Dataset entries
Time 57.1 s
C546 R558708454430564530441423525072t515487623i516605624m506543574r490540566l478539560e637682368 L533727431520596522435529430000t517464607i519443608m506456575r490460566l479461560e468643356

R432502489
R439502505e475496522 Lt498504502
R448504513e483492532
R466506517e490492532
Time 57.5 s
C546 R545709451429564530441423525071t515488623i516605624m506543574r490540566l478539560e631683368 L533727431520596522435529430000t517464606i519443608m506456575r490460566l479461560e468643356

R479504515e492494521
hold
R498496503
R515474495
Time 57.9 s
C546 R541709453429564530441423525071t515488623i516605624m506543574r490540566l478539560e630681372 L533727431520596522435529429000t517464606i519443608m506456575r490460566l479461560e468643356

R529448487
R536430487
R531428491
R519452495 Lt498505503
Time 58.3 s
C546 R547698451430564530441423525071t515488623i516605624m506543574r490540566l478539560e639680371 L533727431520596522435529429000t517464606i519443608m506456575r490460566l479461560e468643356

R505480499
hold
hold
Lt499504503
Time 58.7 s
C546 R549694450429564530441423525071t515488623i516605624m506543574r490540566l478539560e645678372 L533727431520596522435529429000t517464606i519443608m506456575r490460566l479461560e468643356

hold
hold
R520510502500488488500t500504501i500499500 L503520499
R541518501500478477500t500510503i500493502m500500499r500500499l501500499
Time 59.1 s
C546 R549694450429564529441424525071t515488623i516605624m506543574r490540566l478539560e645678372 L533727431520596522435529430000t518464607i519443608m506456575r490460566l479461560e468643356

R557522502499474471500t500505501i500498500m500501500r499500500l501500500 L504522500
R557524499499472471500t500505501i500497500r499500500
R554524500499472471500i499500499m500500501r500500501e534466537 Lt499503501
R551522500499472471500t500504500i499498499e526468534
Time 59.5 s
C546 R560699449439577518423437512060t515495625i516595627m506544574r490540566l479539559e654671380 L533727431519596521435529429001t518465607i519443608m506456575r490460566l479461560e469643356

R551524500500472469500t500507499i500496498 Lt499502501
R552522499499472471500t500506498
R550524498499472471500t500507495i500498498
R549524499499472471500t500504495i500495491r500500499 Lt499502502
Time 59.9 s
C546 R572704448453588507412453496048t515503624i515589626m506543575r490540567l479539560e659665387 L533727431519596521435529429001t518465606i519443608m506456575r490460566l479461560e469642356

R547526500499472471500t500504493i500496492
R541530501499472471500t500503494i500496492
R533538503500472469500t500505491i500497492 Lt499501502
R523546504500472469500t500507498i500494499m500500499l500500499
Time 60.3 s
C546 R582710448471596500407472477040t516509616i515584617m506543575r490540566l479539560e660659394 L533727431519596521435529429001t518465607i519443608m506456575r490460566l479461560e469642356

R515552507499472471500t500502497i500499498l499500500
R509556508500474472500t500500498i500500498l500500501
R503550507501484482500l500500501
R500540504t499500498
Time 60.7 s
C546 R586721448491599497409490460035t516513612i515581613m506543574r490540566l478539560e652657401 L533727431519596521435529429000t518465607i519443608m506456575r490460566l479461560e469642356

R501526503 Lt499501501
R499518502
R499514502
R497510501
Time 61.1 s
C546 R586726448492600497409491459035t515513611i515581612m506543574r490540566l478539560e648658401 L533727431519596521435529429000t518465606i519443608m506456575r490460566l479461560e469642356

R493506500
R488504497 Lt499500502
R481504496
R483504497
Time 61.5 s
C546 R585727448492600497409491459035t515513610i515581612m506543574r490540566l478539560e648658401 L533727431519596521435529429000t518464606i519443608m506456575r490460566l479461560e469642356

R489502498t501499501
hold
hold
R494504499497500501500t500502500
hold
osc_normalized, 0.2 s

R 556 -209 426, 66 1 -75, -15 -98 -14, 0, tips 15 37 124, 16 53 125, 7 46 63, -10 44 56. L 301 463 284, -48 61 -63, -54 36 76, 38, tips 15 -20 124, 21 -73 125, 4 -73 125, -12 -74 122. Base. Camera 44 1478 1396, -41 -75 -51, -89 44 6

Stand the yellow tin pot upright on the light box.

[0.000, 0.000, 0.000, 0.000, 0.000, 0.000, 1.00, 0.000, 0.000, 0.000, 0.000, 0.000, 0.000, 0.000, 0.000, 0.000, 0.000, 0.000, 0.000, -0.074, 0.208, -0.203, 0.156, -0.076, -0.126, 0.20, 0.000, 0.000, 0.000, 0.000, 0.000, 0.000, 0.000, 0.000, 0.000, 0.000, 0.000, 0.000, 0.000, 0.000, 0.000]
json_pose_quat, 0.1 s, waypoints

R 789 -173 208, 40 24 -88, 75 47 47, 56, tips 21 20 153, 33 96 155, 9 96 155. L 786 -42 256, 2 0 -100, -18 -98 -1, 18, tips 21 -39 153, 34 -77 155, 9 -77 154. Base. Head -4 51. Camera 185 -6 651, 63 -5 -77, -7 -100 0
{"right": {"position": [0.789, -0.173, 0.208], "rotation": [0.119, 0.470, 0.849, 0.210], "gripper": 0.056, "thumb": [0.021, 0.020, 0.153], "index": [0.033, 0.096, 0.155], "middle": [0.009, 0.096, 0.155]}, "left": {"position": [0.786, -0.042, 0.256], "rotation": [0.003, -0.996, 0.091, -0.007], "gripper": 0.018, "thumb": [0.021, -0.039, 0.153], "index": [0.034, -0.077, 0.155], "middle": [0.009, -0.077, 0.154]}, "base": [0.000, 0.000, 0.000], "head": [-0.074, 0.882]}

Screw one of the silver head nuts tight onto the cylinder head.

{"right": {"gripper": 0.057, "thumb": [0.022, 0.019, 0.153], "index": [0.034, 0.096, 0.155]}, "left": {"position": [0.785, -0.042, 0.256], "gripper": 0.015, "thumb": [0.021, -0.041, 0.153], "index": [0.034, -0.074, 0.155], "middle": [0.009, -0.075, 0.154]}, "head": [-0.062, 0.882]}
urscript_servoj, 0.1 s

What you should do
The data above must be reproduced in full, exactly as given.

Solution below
Time 57.1 s
C546 R558708454430564530441423525072t515487623i516605624m506543574r490540566l478539560e637682368 L533727431520596522435529430000t517464607i519443608m506456575r490460566l479461560e468643356

R432502489
R439502505e475496522 Lt498504502
R448504513e483492532
R466506517e490492532
Time 57.5 s
C546 R545709451429564530441423525071t515488623i516605624m506543574r490540566l478539560e631683368 L533727431520596522435529430000t517464606i519443608m506456575r490460566l479461560e468643356

R479504515e492494521
hold
R498496503
R515474495
Time 57.9 s
C546 R541709453429564530441423525071t515488623i516605624m506543574r490540566l478539560e630681372 L533727431520596522435529429000t517464606i519443608m506456575r490460566l479461560e468643356

R529448487
R536430487
R531428491
R519452495 Lt498505503
Time 58.3 s
C546 R547698451430564530441423525071t515488623i516605624m506543574r490540566l478539560e639680371 L533727431520596522435529429000t517464606i519443608m506456575r490460566l479461560e468643356

R505480499
hold
hold
Lt499504503
Time 58.7 s
C546 R549694450429564530441423525071t515488623i516605624m506543574r490540566l478539560e645678372 L533727431520596522435529429000t517464606i519443608m506456575r490460566l479461560e468643356

hold
hold
R520510502500488488500t500504501i500499500 L503520499
R541518501500478477500t500510503i500493502m500500499r500500499l501500499
Time 59.1 s
C546 R549694450429564529441424525071t515488623i516605624m506543574r490540566l478539560e645678372 L533727431520596522435529430000t518464607i519443608m506456575r490460566l479461560e468643356

R557522502499474471500t500505501i500498500m500501500r499500500l501500500 L504522500
R557524499499472471500t500505501i500497500r499500500
R554524500499472471500i499500499m500500501r500500501e534466537 Lt499503501
R551522500499472471500t500504500i499498499e526468534
Time 59.5 s
C546 R560699449439577518423437512060t515495625i516595627m506544574r490540566l479539559e654671380 L533727431519596521435529429001t518465607i519443608m506456575r490460566l479461560e469643356

R551524500500472469500t500507499i500496498 Lt499502501
R552522499499472471500t500506498
R550524498499472471500t500507495i500498498
R549524499499472471500t500504495i500495491r500500499 Lt499502502
Time 59.9 s
C546 R572704448453588507412453496048t515503624i515589626m506543575r490540567l479539560e659665387 L533727431519596521435529429001t518465606i519443608m506456575r490460566l479461560e469642356

R547526500499472471500t500504493i500496492
R541530501499472471500t500503494i500496492
R533538503500472469500t500505491i500497492 Lt499501502
R523546504500472469500t500507498i500494499m500500499l500500499
Time 60.3 s
C546 R582710448471596500407472477040t516509616i515584617m506543575r490540566l479539560e660659394 L533727431519596521435529429001t518465607i519443608m506456575r490460566l479461560e469642356

R515552507499472471500t500502497i500499498l499500500
R509556508500474472500t500500498i500500498l500500501
R503550507501484482500l500500501
R500540504t499500498
Time 60.7 s
C546 R586721448491599497409490460035t516513612i515581613m506543574r490540566l478539560e652657401 L533727431519596521435529429000t518465607i519443608m506456575r490460566l479461560e469642356

R501526503 Lt499501501
R499518502
R499514502
R497510501
Time 61.1 s
C546 R586726448492600497409491459035t515513611i515581612m506543574r490540566l478539560e648658401 L533727431519596521435529429000t518465606i519443608m506456575r490460566l479461560e469642356

R493506500
R488504497 Lt499500502
R481504496
R483504497
Time 61.5 s
C546 R585727448492600497409491459035t515513610i515581612m506543574r490540566l478539560e648658401 L533727431519596521435529429000t518464606i519443608m506456575r490460566l479461560e469642356

R489502498t501499501
hold
hold
R494504499497500501500t500502500
hold
osc_normalized, 0.2 s

R 556 -209 426, 66 1 -75, -15 -98 -14, 0, tips 15 37 124, 16 53 125, 7 46 63, -10 44 56. L 301 463 284, -48 61 -63, -54 36 76, 38, tips 15 -20 124, 21 -73 125, 4 -73 125, -12 -74 122. Base. Camera 44 1478 1396, -41 -75 -51, -89 44 6

Stand the yellow tin pot upright on the light box.

[0.000, 0.000, 0.000, 0.000, 0.000, 0.000, 1.00, 0.000, 0.000, 0.000, 0.000, 0.000, 0.000, 0.000, 0.000, 0.000, 0.000, 0.000, 0.000, -0.074, 0.208, -0.203, 0.156, -0.076, -0.126, 0.20, 0.000, 0.000, 0.000, 0.000, 0.000, 0.000, 0.000, 0.000, 0.000, 0.000, 0.000, 0.000, 0.000, 0.000, 0.000]
json_pose_quat, 0.1 s, waypoints

R 789 -173 208, 40 24 -88, 75 47 47, 56, tips 21 20 153, 33 96 155, 9 96 155. L 786 -42 256, 2 0 -100, -18 -98 -1, 18, tips 21 -39 153, 34 -77 155, 9 -77 154. Base. Head -4 51. Camera 185 -6 651, 63 -5 -77, -7 -100 0
{"right": {"position": [0.789, -0.173, 0.208], "rotation": [0.119, 0.470, 0.849, 0.210], "gripper": 0.056, "thumb": [0.021, 0.020, 0.153], "index": [0.033, 0.096, 0.155], "middle": [0.009, 0.096, 0.155]}, "left": {"position": [0.786, -0.042, 0.256], "rotation": [0.003, -0.996, 0.091, -0.007], "gripper": 0.018, "thumb": [0.021, -0.039, 0.153], "index": [0.034, -0.077, 0.155], "middle": [0.009, -0.077, 0.154]}, "base": [0.000, 0.000, 0.000], "head": [-0.074, 0.882]}

Screw one of the silver head nuts tight onto the cylinder head.

{"right": {"gripper": 0.057, "thumb": [0.022, 0.019, 0.153], "index": [0.034, 0.096, 0.155]}, "left": {"position": [0.785, -0.042, 0.256], "gripper": 0.015, "thumb": [0.021, -0.041, 0.153], "index": [0.034, -0.074, 0.155], "middle": [0.009, -0.075, 0.154]}, "head": [-0.062, 0.882]}
urscript_servoj, 0.1 s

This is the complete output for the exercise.